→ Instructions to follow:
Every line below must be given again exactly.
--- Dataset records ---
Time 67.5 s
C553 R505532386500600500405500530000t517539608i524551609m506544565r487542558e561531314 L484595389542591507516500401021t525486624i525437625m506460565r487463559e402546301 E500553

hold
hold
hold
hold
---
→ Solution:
Time 67.5 s
C553 R505532386500600500405500530000t517539608i524551609m506544565r487542558e561531314 L484595389542591507516500401021t525486624i525437625m506460565r487463559e402546301 E500553

hold
hold
hold
hold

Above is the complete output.